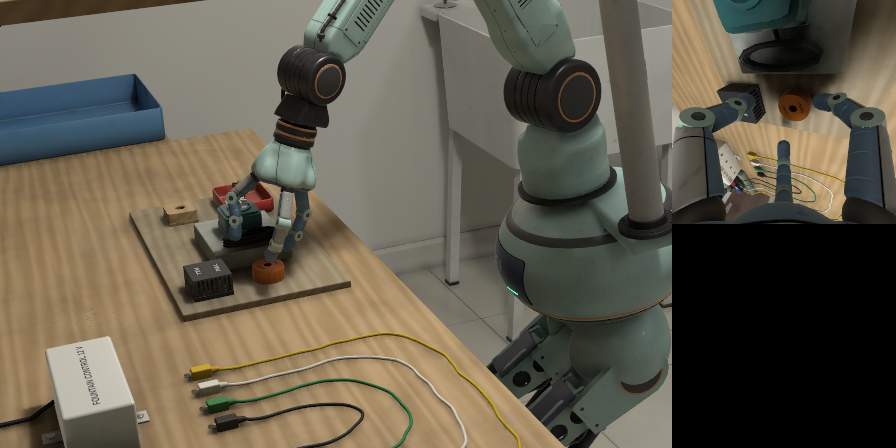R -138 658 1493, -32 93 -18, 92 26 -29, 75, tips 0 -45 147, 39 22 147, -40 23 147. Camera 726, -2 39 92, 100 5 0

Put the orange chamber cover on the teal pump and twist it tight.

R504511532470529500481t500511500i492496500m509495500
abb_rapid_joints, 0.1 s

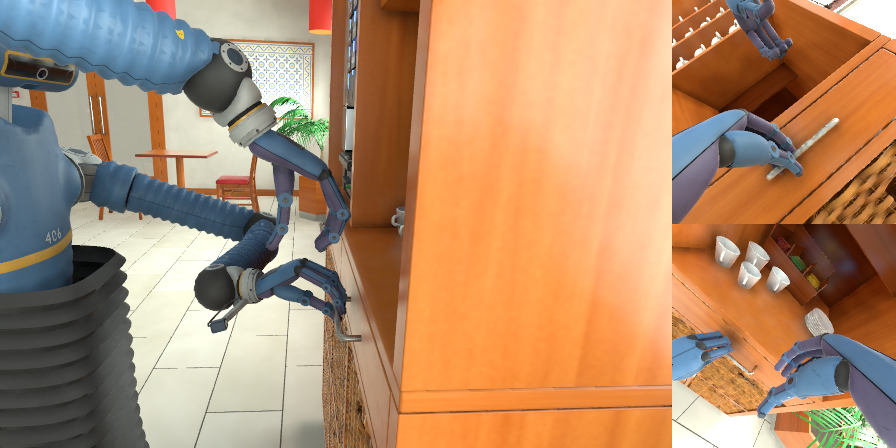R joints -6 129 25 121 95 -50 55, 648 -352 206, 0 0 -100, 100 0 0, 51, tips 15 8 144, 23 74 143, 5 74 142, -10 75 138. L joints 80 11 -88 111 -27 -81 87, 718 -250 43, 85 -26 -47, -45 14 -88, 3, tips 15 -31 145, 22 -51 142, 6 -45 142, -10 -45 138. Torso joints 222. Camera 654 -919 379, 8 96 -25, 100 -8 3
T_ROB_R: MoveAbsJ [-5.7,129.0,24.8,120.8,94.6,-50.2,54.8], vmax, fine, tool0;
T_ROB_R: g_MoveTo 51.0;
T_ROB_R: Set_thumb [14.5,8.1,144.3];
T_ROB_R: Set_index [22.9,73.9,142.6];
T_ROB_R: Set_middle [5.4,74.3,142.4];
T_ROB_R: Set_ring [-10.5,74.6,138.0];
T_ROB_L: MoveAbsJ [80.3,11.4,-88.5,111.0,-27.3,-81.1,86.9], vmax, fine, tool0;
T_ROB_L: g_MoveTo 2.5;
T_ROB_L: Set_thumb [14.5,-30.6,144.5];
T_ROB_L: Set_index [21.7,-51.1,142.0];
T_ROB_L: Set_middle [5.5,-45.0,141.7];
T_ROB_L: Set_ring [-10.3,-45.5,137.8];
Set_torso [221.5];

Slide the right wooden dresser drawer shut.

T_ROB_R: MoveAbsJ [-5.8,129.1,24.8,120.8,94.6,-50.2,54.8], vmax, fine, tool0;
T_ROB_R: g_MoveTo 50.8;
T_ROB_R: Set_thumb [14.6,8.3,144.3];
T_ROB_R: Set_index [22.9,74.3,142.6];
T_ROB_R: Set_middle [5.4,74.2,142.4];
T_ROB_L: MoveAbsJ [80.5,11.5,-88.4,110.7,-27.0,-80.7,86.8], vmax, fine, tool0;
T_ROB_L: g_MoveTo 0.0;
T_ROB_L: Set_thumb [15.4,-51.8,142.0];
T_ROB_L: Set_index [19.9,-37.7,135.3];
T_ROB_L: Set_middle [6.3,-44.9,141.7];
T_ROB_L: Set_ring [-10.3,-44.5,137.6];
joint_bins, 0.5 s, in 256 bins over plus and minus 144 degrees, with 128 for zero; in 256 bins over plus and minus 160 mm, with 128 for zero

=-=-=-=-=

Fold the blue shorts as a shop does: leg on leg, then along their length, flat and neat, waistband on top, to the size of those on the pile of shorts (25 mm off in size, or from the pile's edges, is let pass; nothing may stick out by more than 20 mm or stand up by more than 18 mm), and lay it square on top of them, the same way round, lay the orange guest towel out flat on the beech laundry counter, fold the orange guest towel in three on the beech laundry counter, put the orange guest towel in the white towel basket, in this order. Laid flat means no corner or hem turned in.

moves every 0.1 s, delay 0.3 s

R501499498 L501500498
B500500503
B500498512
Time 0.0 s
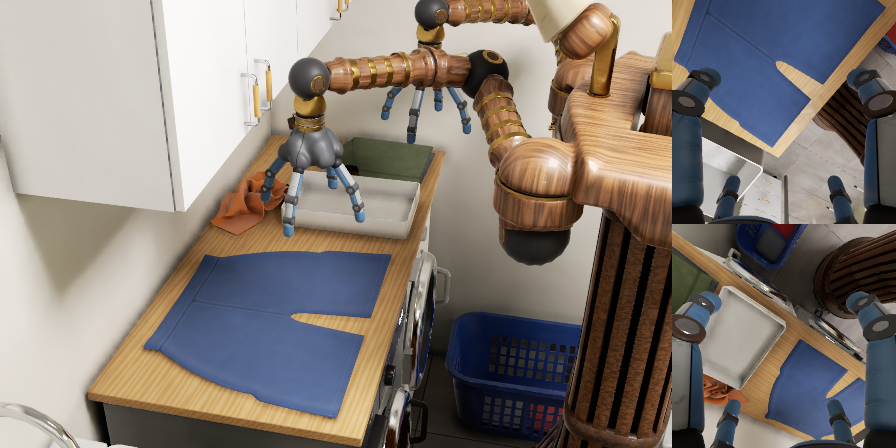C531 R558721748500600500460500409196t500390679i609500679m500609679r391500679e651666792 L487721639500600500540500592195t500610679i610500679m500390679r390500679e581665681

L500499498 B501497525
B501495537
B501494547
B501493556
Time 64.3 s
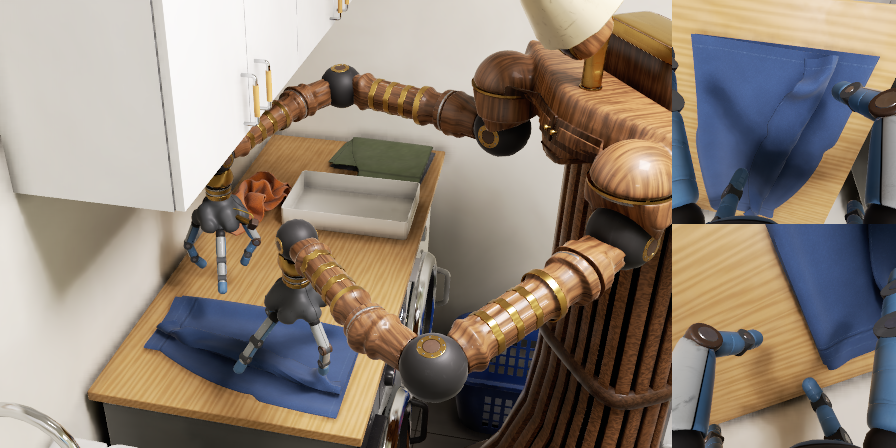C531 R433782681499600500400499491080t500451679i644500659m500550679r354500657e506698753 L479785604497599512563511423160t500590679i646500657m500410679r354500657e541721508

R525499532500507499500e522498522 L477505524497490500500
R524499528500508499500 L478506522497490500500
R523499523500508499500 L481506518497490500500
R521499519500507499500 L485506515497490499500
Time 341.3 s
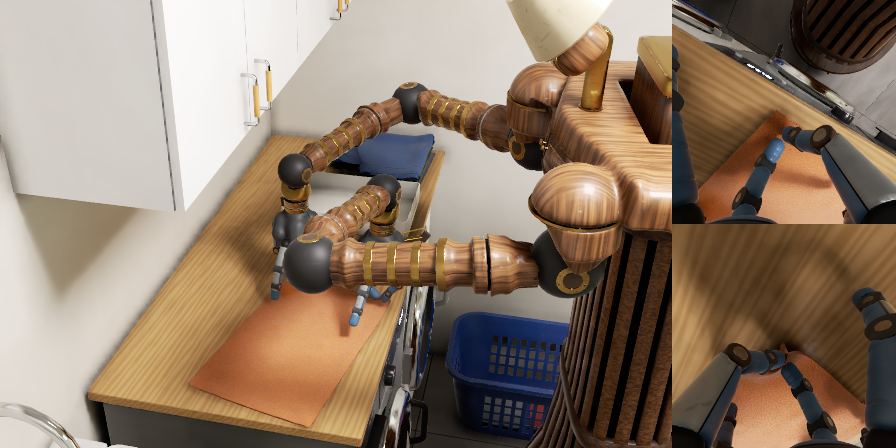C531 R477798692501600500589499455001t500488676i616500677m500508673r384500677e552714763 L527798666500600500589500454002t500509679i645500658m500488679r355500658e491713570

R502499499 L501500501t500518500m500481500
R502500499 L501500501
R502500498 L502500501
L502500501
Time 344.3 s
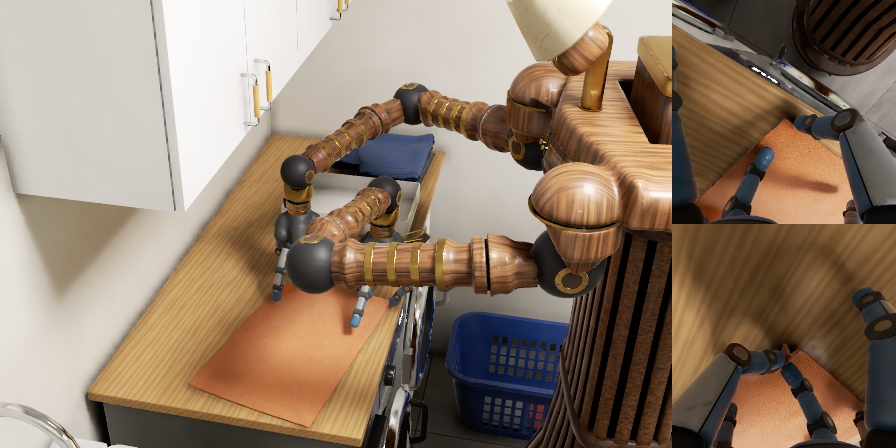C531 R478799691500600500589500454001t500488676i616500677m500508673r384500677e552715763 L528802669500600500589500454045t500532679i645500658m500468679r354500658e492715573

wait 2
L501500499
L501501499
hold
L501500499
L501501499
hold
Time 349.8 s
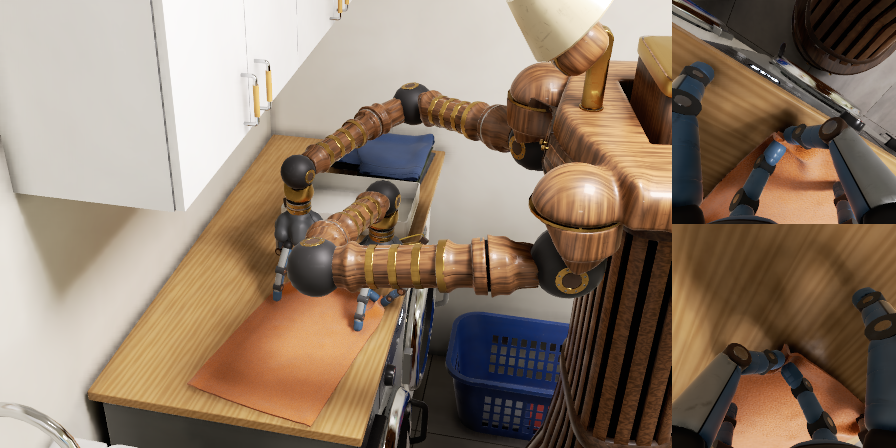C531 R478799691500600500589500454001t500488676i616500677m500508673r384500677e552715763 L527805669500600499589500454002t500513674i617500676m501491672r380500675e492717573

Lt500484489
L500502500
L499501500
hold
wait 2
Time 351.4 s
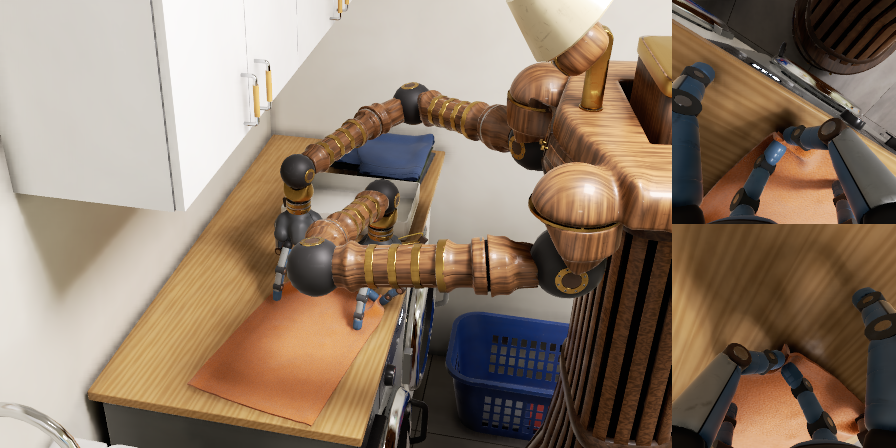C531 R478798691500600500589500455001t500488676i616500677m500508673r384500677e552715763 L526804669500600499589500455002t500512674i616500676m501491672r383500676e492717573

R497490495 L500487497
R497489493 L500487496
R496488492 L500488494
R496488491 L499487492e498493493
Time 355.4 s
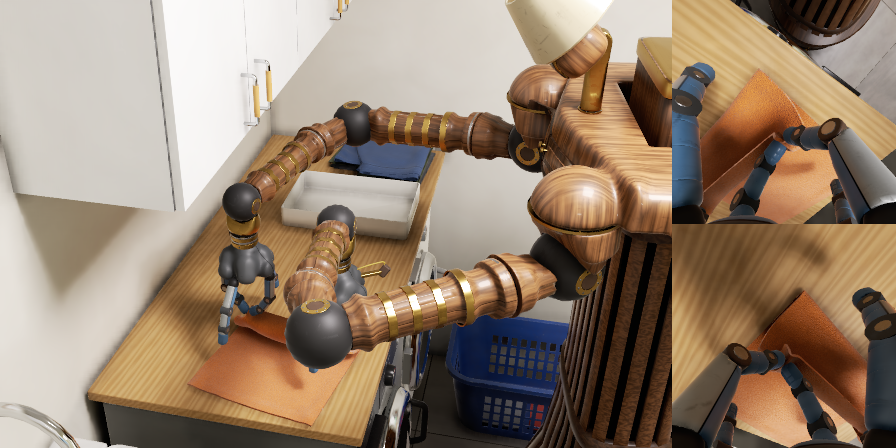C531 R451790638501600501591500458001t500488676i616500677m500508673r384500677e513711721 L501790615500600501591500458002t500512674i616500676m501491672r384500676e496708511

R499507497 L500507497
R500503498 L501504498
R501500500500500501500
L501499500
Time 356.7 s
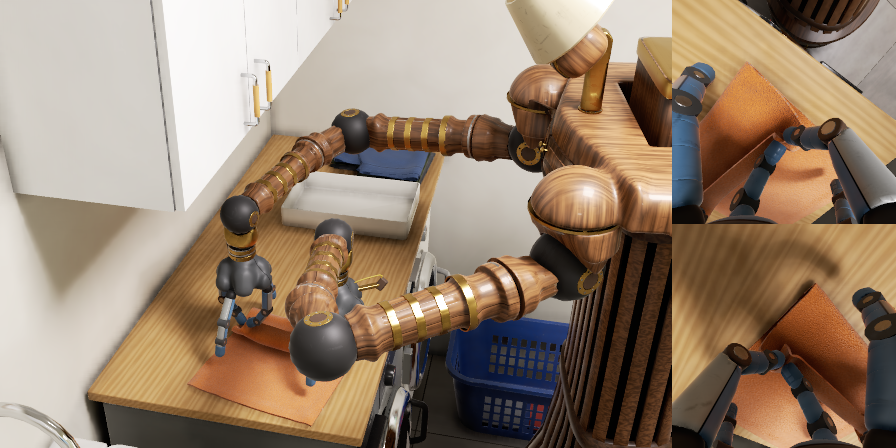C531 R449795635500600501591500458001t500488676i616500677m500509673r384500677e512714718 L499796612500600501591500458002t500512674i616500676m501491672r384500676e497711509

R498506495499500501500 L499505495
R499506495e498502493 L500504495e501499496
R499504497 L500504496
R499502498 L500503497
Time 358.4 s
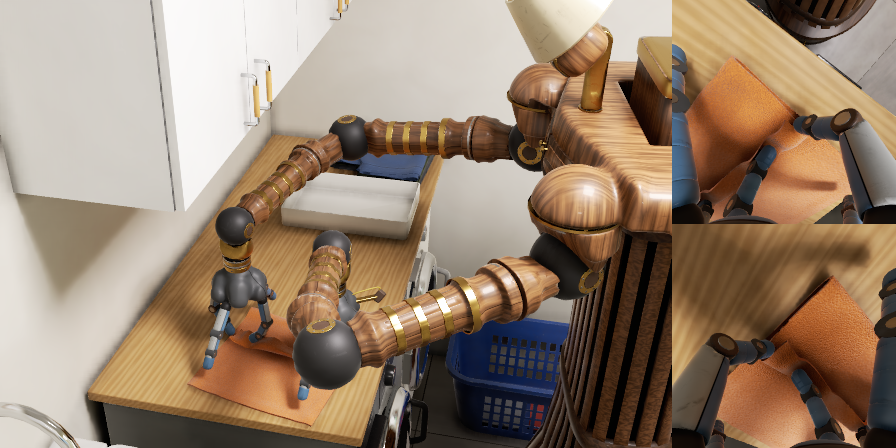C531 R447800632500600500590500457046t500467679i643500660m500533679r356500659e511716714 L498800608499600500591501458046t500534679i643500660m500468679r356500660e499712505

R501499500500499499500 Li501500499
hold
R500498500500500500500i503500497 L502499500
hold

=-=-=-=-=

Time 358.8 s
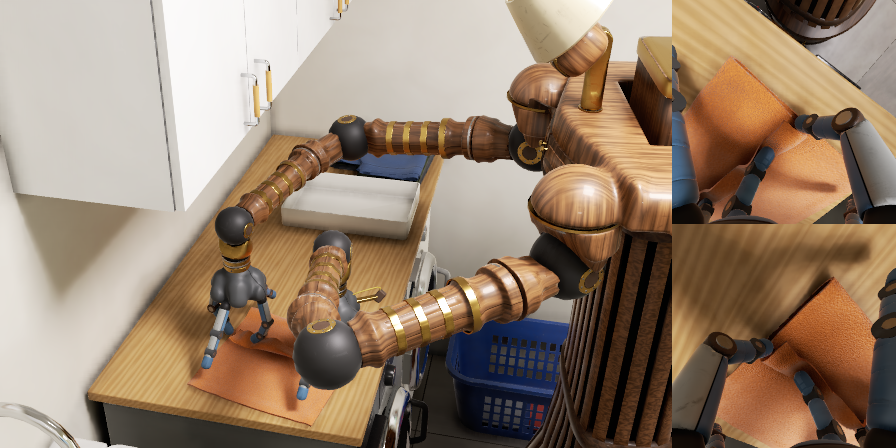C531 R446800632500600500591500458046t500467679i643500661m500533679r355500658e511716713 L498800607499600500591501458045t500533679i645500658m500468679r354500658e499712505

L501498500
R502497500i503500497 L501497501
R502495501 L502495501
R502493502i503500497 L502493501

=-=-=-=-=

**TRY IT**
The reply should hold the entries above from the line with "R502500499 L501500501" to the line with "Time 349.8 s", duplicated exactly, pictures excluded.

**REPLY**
R502500499 L501500501
R502500498 L502500501
L502500501
Time 344.3 s
C531 R478799691500600500589500454001t500488676i616500677m500508673r384500677e552715763 L528802669500600500589500454045t500532679i645500658m500468679r354500658e492715573

wait 2
L501500499
L501501499
hold
L501500499
L501501499
hold
Time 349.8 s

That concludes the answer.